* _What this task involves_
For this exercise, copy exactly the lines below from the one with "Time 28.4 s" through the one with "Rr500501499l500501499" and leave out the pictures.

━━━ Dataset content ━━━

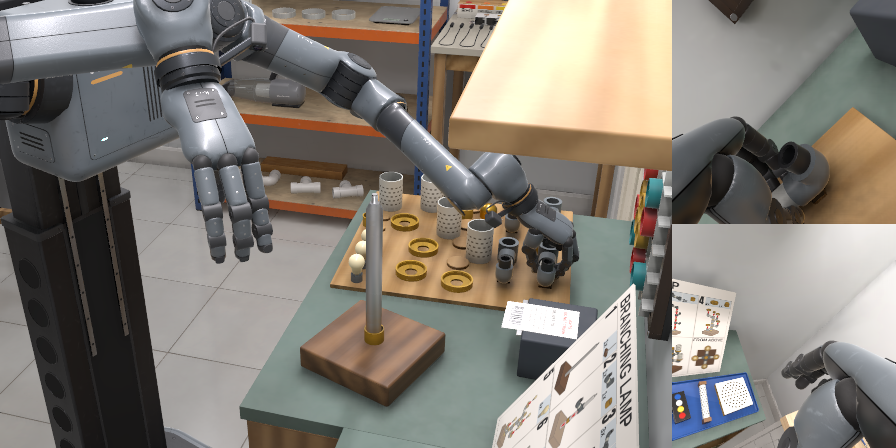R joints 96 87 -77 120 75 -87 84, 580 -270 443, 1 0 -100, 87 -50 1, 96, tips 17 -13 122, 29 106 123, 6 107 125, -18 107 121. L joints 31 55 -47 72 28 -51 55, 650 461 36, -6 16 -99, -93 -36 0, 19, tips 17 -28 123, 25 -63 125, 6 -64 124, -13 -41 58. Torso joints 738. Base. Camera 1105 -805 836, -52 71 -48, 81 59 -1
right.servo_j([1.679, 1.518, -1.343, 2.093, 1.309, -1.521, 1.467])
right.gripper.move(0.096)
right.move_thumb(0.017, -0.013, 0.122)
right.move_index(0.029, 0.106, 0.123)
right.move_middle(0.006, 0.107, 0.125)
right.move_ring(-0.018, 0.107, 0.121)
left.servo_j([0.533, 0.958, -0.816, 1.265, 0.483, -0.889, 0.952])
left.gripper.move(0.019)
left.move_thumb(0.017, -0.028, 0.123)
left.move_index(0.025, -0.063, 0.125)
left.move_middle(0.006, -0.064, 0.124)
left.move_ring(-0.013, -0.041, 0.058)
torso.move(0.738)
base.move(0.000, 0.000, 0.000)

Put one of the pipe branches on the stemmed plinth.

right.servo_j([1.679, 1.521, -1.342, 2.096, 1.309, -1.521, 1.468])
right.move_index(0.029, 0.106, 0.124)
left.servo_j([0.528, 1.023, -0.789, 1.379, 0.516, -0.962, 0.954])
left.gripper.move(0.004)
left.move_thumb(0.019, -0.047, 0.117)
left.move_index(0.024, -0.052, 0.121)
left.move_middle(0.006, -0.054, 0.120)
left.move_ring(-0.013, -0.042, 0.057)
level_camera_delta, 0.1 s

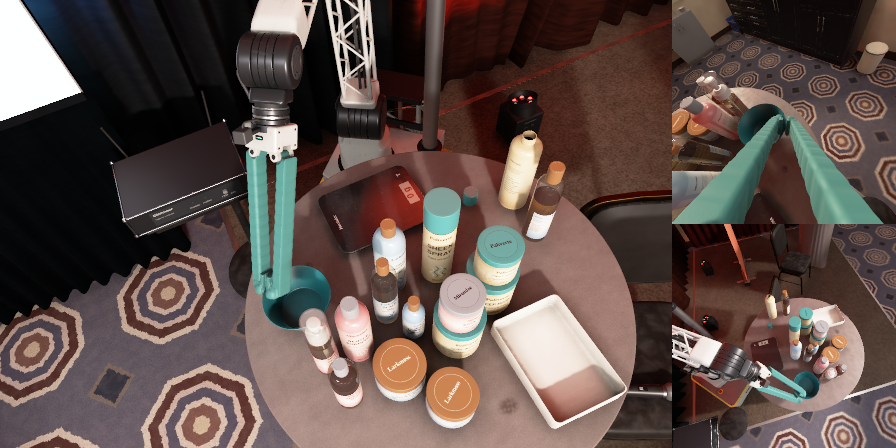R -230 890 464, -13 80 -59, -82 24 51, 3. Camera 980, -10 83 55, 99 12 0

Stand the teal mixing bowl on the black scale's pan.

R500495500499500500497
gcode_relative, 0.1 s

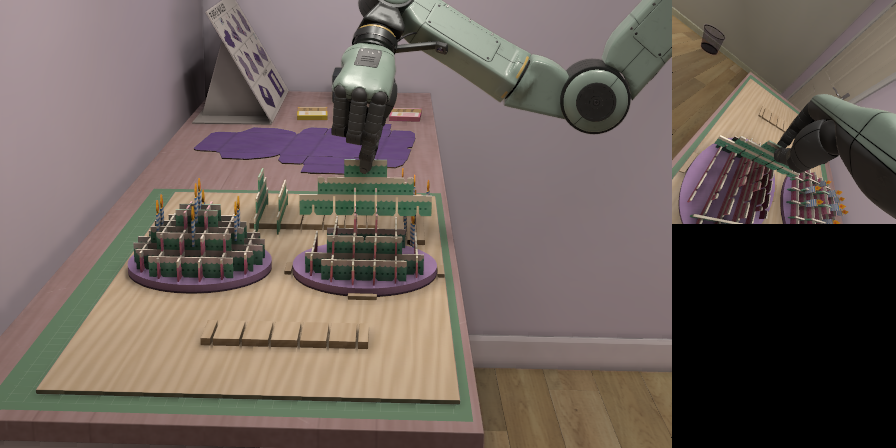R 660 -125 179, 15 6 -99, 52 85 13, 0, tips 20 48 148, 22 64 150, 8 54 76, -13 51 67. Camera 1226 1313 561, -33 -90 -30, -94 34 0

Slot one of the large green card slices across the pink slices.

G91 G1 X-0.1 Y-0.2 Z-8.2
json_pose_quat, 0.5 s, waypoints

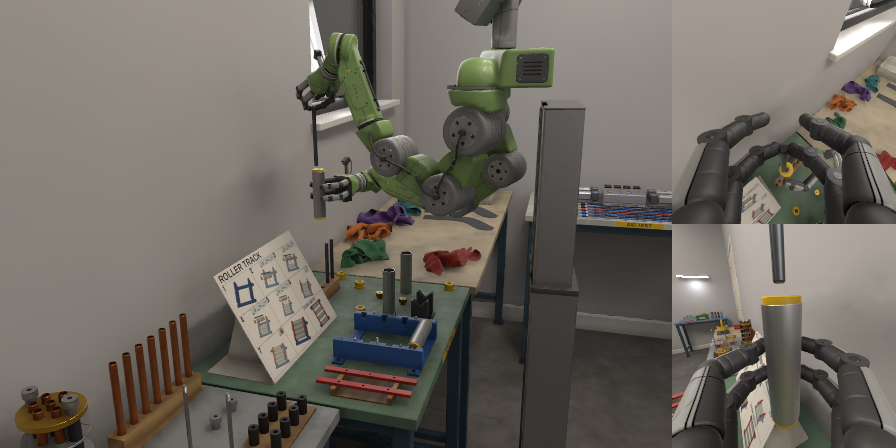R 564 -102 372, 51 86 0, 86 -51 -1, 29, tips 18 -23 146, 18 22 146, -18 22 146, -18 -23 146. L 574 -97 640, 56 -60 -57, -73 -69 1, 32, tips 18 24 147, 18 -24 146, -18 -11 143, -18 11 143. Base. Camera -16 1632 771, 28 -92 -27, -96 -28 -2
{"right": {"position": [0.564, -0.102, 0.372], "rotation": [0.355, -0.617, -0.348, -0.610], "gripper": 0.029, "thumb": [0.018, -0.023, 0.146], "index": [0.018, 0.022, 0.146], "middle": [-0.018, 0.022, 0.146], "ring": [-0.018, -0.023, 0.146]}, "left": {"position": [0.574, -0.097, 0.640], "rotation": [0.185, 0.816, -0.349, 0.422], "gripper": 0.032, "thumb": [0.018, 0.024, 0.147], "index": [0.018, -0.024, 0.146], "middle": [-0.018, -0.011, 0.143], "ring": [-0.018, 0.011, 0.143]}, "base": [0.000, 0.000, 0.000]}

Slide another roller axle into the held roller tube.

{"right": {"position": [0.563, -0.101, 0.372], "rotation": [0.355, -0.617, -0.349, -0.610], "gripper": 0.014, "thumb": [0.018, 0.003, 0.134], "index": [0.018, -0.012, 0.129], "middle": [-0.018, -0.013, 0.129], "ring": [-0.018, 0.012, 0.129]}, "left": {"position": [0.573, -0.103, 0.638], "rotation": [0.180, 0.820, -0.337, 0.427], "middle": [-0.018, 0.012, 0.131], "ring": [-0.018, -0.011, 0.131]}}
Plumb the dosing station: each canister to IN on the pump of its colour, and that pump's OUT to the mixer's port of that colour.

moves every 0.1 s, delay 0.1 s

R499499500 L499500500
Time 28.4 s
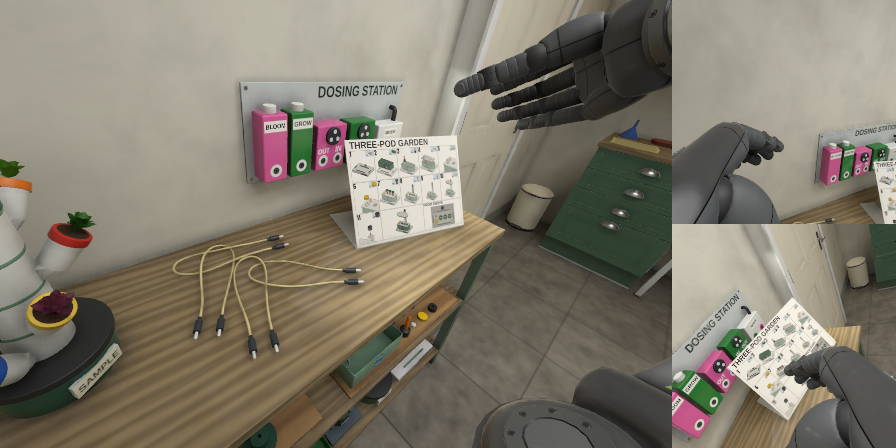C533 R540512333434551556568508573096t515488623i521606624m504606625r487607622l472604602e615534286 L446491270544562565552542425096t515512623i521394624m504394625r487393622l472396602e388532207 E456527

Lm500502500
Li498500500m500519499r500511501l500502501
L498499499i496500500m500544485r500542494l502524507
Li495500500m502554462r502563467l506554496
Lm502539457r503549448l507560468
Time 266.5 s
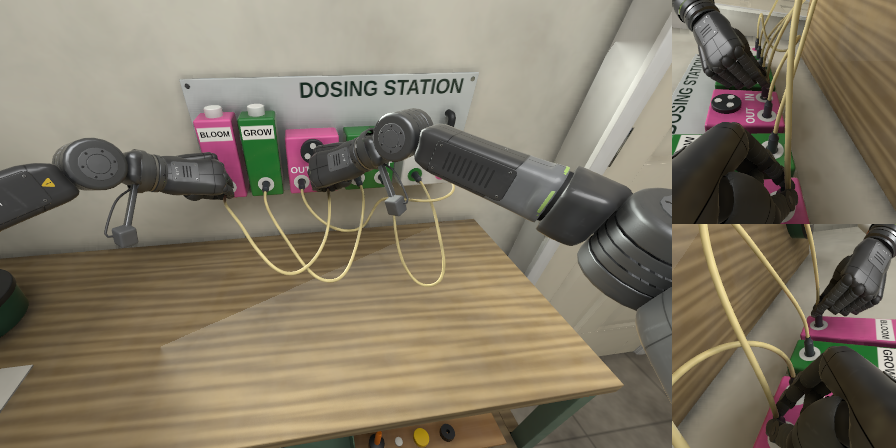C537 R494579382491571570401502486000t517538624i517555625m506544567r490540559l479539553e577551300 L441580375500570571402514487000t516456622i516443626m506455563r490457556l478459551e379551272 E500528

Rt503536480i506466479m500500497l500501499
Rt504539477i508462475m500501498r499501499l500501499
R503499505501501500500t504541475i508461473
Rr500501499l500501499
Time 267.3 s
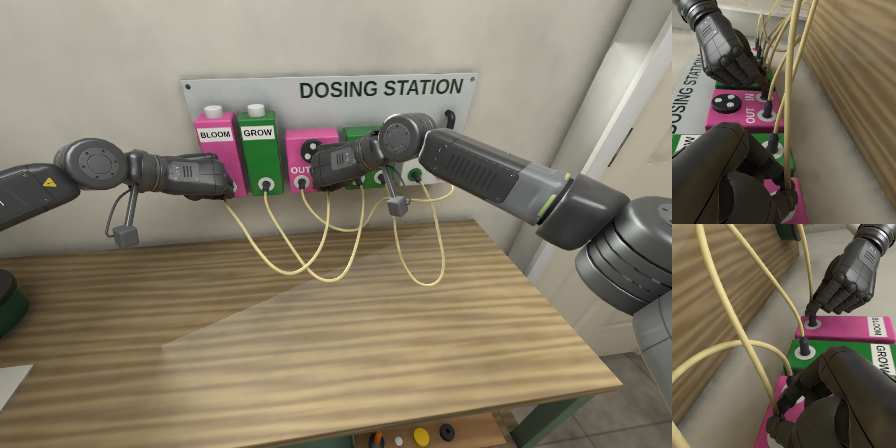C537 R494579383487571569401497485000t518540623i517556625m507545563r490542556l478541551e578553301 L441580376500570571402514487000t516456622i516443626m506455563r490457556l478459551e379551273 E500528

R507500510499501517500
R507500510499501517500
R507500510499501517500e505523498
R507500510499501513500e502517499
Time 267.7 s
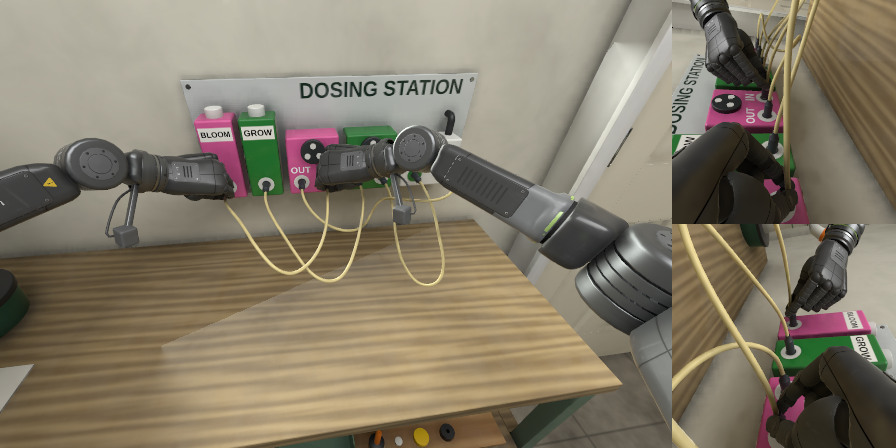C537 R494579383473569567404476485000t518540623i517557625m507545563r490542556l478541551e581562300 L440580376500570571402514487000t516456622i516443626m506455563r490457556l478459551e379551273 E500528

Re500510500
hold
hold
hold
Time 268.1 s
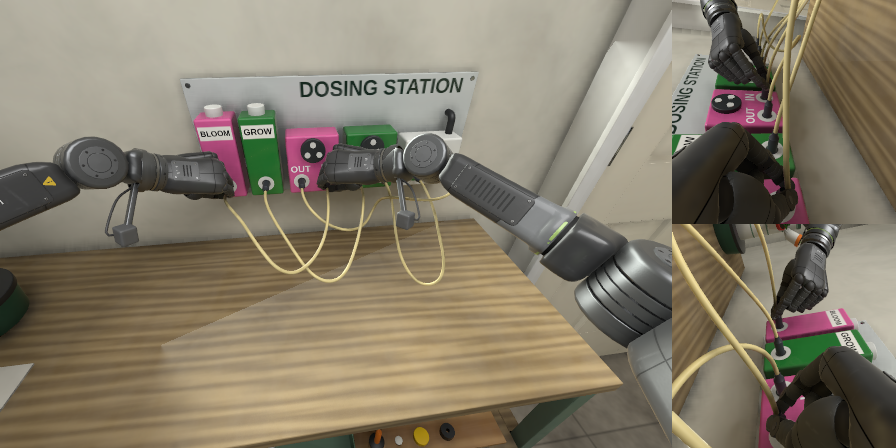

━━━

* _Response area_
Time 28.4 s
C533 R540512333434551556568508573096t515488623i521606624m504606625r487607622l472604602e615534286 L446491270544562565552542425096t515512623i521394624m504394625r487393622l472396602e388532207 E456527

Lm500502500
Li498500500m500519499r500511501l500502501
L498499499i496500500m500544485r500542494l502524507
Li495500500m502554462r502563467l506554496
Lm502539457r503549448l507560468
Time 266.5 s
C537 R494579382491571570401502486000t517538624i517555625m506544567r490540559l479539553e577551300 L441580375500570571402514487000t516456622i516443626m506455563r490457556l478459551e379551272 E500528

Rt503536480i506466479m500500497l500501499
Rt504539477i508462475m500501498r499501499l500501499
R503499505501501500500t504541475i508461473
Rr500501499l500501499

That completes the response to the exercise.